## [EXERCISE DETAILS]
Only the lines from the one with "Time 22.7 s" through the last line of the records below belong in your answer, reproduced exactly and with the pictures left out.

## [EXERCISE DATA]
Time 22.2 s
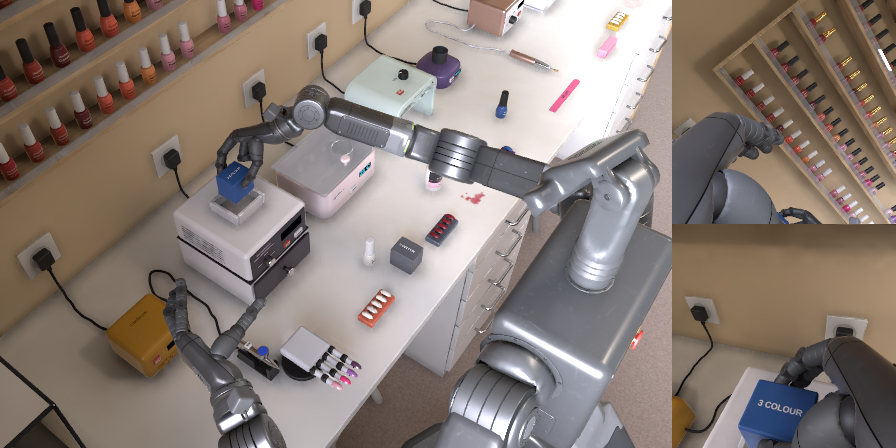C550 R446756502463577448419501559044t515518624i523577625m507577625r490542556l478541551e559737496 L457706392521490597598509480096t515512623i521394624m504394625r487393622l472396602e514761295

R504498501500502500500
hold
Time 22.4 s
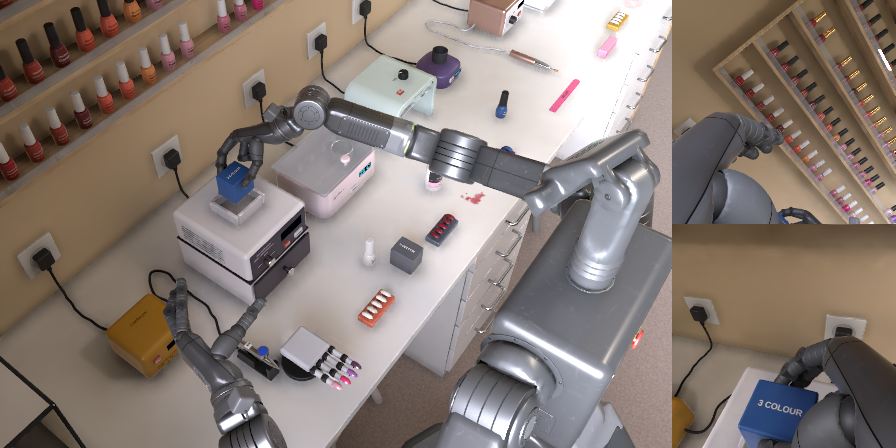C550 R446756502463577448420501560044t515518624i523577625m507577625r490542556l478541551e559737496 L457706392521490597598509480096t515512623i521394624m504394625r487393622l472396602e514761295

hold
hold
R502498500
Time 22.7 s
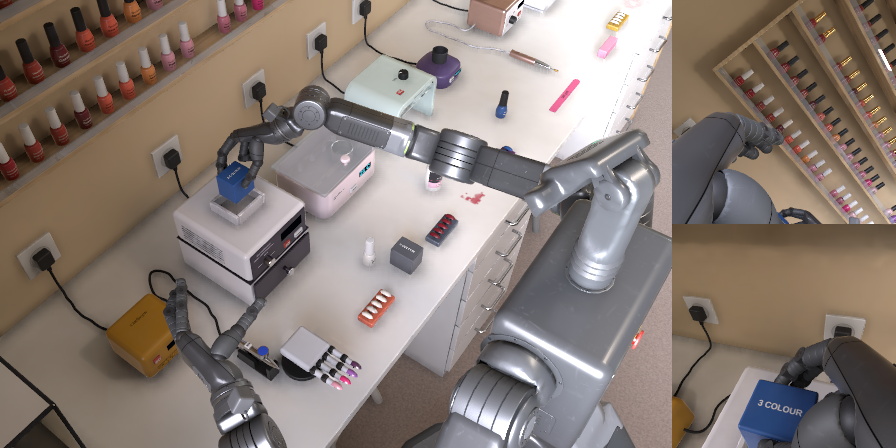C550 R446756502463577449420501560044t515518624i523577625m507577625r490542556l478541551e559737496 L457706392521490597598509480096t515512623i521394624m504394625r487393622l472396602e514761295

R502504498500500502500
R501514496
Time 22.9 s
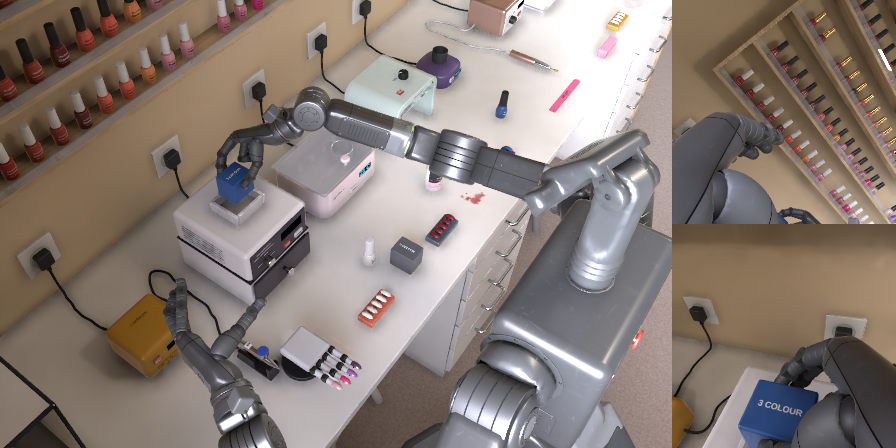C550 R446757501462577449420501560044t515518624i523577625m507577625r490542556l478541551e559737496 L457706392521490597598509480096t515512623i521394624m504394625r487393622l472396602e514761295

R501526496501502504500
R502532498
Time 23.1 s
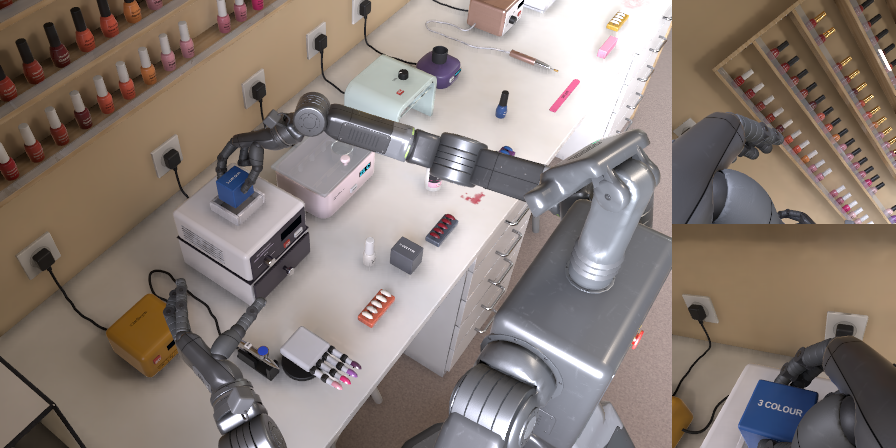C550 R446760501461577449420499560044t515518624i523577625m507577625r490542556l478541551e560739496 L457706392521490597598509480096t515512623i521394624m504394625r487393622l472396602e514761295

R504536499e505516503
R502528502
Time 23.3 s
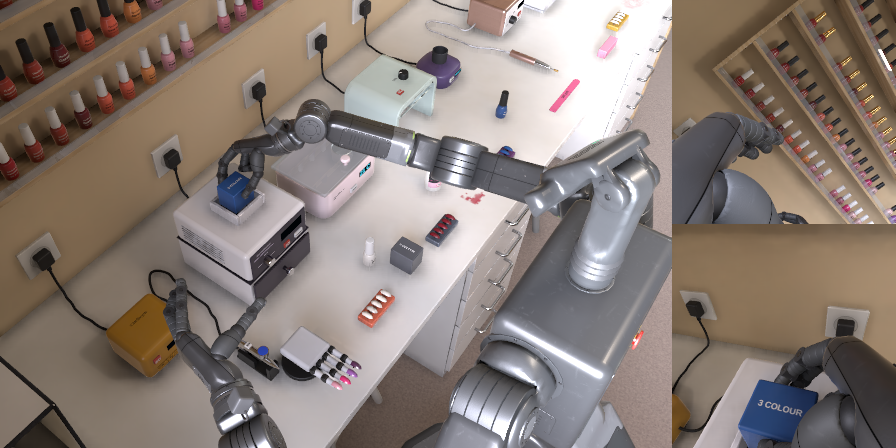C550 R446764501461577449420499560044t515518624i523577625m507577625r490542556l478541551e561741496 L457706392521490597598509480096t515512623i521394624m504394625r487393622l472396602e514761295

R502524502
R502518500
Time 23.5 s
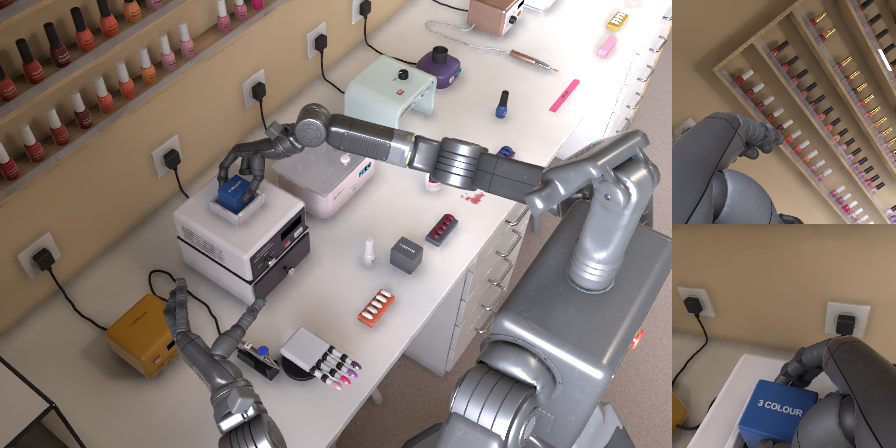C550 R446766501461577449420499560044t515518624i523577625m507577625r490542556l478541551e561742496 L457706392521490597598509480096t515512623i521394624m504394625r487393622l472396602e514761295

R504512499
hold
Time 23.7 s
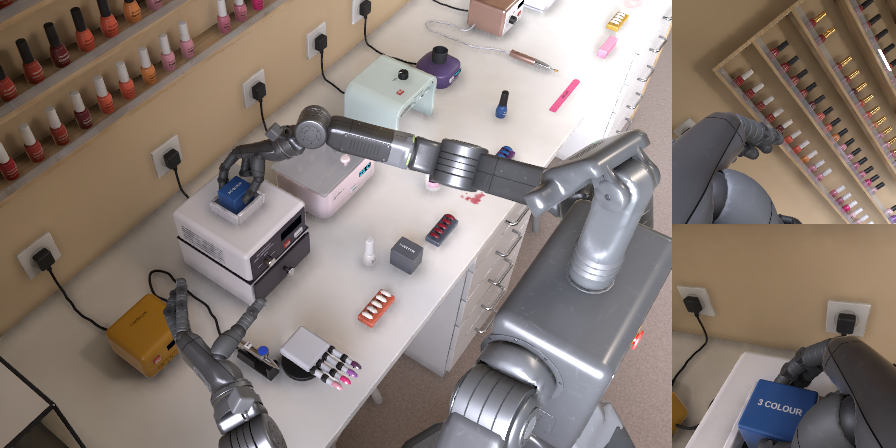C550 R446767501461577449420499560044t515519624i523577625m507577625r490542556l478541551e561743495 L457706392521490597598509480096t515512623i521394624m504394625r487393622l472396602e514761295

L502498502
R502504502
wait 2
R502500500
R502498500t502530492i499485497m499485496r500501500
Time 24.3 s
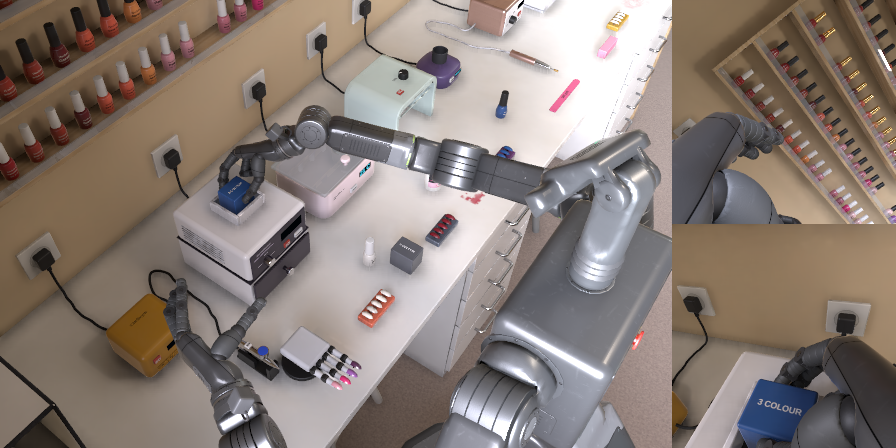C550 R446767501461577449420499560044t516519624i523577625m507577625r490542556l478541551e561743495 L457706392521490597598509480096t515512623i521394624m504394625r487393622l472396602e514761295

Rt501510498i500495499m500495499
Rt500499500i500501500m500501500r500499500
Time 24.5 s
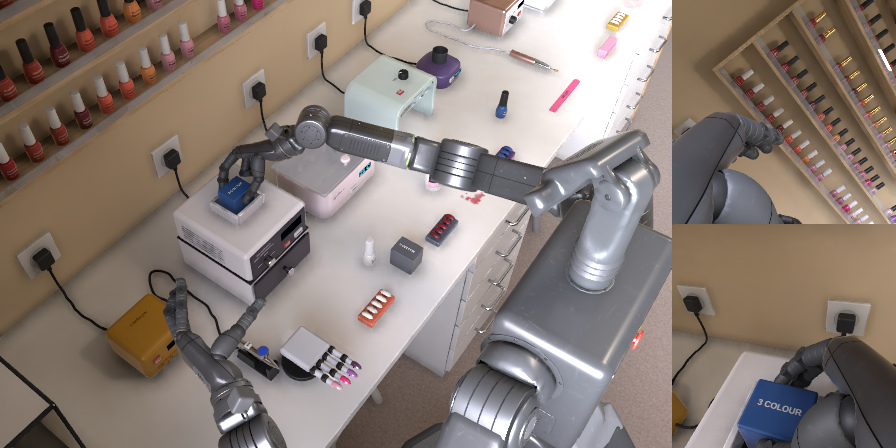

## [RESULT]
Time 22.7 s
C550 R446756502463577449420501560044t515518624i523577625m507577625r490542556l478541551e559737496 L457706392521490597598509480096t515512623i521394624m504394625r487393622l472396602e514761295

R502504498500500502500
R501514496
Time 22.9 s
C550 R446757501462577449420501560044t515518624i523577625m507577625r490542556l478541551e559737496 L457706392521490597598509480096t515512623i521394624m504394625r487393622l472396602e514761295

R501526496501502504500
R502532498
Time 23.1 s
C550 R446760501461577449420499560044t515518624i523577625m507577625r490542556l478541551e560739496 L457706392521490597598509480096t515512623i521394624m504394625r487393622l472396602e514761295

R504536499e505516503
R502528502
Time 23.3 s
C550 R446764501461577449420499560044t515518624i523577625m507577625r490542556l478541551e561741496 L457706392521490597598509480096t515512623i521394624m504394625r487393622l472396602e514761295

R502524502
R502518500
Time 23.5 s
C550 R446766501461577449420499560044t515518624i523577625m507577625r490542556l478541551e561742496 L457706392521490597598509480096t515512623i521394624m504394625r487393622l472396602e514761295

R504512499
hold
Time 23.7 s
C550 R446767501461577449420499560044t515519624i523577625m507577625r490542556l478541551e561743495 L457706392521490597598509480096t515512623i521394624m504394625r487393622l472396602e514761295

L502498502
R502504502
wait 2
R502500500
R502498500t502530492i499485497m499485496r500501500
Time 24.3 s
C550 R446767501461577449420499560044t516519624i523577625m507577625r490542556l478541551e561743495 L457706392521490597598509480096t515512623i521394624m504394625r487393622l472396602e514761295

Rt501510498i500495499m500495499
Rt500499500i500501500m500501500r500499500
Time 24.5 s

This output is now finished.